We tested the therapeutic benefit of the treatment in a mouse model of GI inflammation, by conducting an experiment in which we compared treatment with standard enemas using the anti-inflammatory drug mesalamine, with treatment using the mesalamine enema in combination with ultrasound. Ultrasound was found to significantly enhance the benefit of treatment, and even completely removed signs of the disease in those animals receiving ultrasound.
Mesalamine enemas alone were found to have no therapeutic benefit compared with animals receiving no treatment, an observation that has previously been reported in mice; this result is because gastric exit times are very rapid in these animals, reducing the time of absorption. The tremendous benefit observed with the simultaneous use of ultrasound further underscores the rapidity of delivery of the mesalamine into the tissue, where it can begin reducing inflammation.
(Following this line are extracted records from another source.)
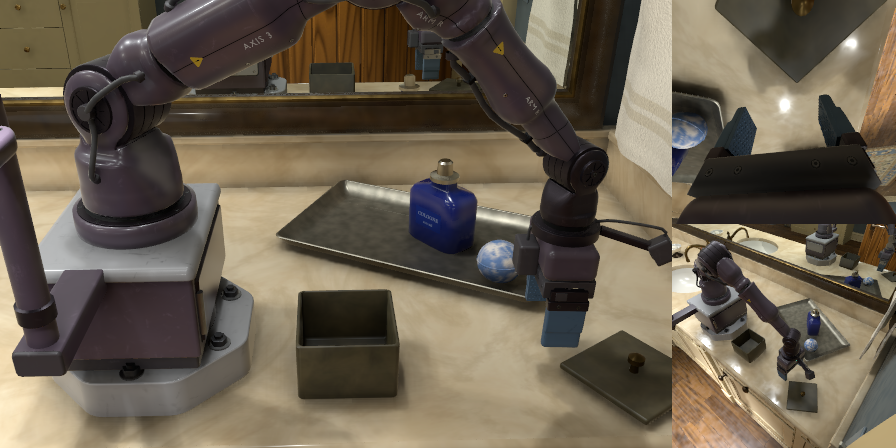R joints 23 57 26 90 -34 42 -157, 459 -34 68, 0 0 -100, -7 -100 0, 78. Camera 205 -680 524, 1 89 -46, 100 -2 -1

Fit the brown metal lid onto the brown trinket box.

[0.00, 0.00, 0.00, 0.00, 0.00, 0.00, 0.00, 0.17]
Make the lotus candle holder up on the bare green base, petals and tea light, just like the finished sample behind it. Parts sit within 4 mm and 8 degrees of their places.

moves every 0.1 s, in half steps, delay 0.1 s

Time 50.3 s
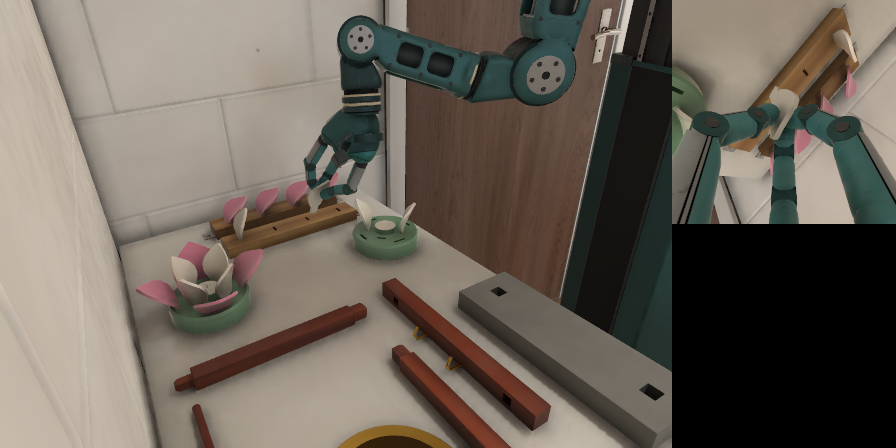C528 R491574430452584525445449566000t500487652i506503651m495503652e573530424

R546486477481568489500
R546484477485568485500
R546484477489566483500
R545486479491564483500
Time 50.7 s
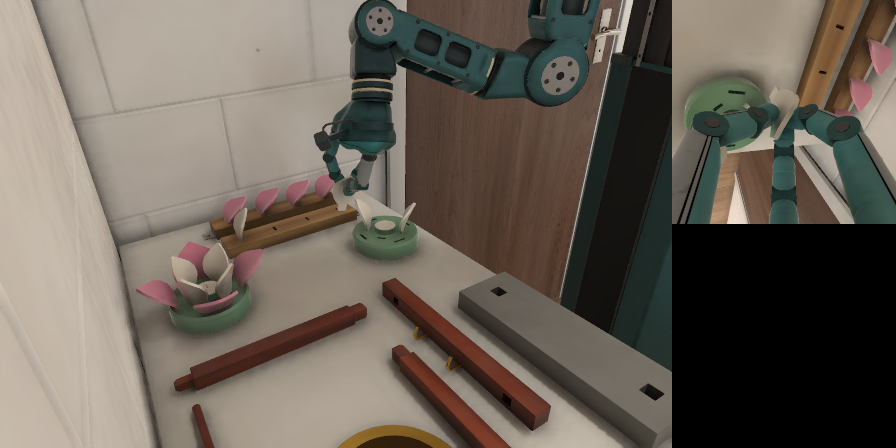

More recently we have begun exploring the delivery of more complex therapeutics, such as DNA and RNA. These molecules hold great promise but have posed significant challenges to creating therapies. In part the limitations include the delicate nature of these molecules and their susceptibility to degradation, as well as the need to get this material not just into tissue, but into specific cells within the tissue. We have observed promising results on the delivery of naked, unencapsulated RNA locally into the GI tracts of animal models, something that has not been reported to our knowledge. The ability to potentially deliver a broad-range of therapies without the need for tedious formulation development might enable a new treatment paradigm for GI-based diseases. Enabling more efficacious treatments that can successfully be used by patients would open a new door into an often overlooked set of diseases.